What affects the inequality sign when rearranging a quadratic inequality?

The inequality sign is unchanged by
- Adding or subtracting a term to both sides
  - E.g. $\begin{array}{rcl} x & > & 9 \end{array}$ becomes $\begin{array}{rcl} x + 3 & > & 12 \end{array}$
- Multiplying or dividing both sides by a positive term
  - E.g. $\begin{array}{rcl} x & > & 9 \end{array}$ becomes $\begin{array}{rcl} 3 x & > & 27 \end{array}$
The inequality sign flips (< changes to >) when
- Multiplying or dividing both sides by a negative term
  - E.g. $\begin{array}{rcl} x & > & 9 \end{array}$ becomes $\begin{array}{rcl} - 3 x & < & - 27 \end{array}$

How do I solve a quadratic inequality?

STEP 1
Rearrange the inequality into quadratic form with a positive squared term and with zero on one side
- E.g. $a x^{2} + b x + c > 0$
STEP 2
Find the roots of the quadratic equation
- Solve $a x^{2} + b x + c = 0$ to get $x_{1}$ and $x_{2}$ where $x_{1} < x_{2}$
STEP 3
Sketch a graph of the quadratic and label the roots
- As the squared term is positive it will be concave up, i.e. U-shaped
STEP 4
Identify the region on the graph which satisfies the inequality
- If you want the graph to be above the $x$ -axis then the region will be the two intervals outside of the two roots
  - E.g. for $a x^{2} + b x + c > 0$ , the solution is $x < x_{1}$ or $x > x_{2}$
  - and for $a x^{2} + b x + c \geq 0$ , the solution is $x \leq x_{1}$ or $x \geq x_{2}$
- If you want the graph to be below the $x$ -axis then choose the region to be the interval between the two roots
  - E.g. for $a x^{2} + b x + c < 0$ , the solution is $x_{1} < x < x_{2}$
  - and for $a x^{2} + b x + c \leq 0$ , the solution is $x_{1} \leq x \leq x_{2}$

How do I solve a quadratic inequality of the form (x-h)²<n or (x-h)²>n?

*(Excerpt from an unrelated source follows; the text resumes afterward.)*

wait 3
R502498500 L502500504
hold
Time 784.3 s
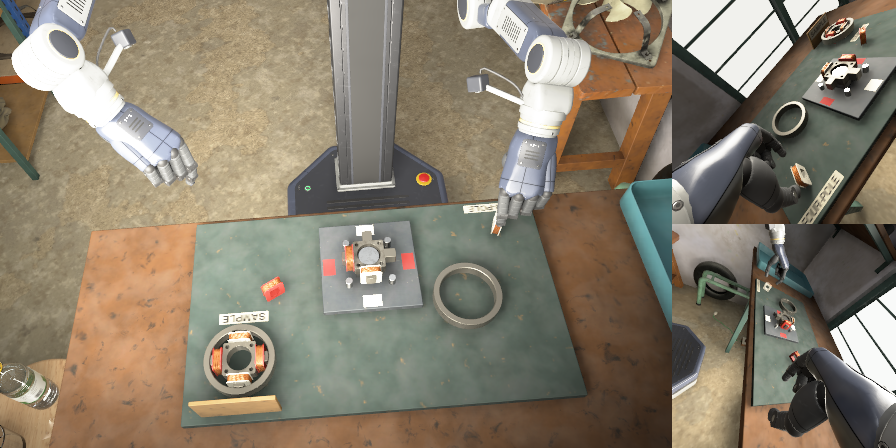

The safest way is to expand and rearrange, then follow the steps above
A common mistake is writing $x - h < \pm \sqrt{n}$ or $x - h > \pm \sqrt{n}$
- This is NOT correct!
The correct solution to ${(x - h)}^{2} < n$ is
- $|x - h| < \sqrt{n}$ which can be written as $- \sqrt{n} < x - h < \sqrt{n}$
- The final solution is $h - \sqrt{n} < x < h + \sqrt{n}$
The correct solution to ${(x - h)}^{2} > n$ is
- $|x - h| > \sqrt{n}$ which can be written as $x - h < - \sqrt{n}$ or $x - h > \sqrt{n}$
- The final solution is $x < h - \sqrt{n}$ or $x > h + \sqrt{n}$

Examiner Tips and Tricks

Use your GDC to help select the correct region(s) for the inequality. Some models may have the ability to solve inequalities directly.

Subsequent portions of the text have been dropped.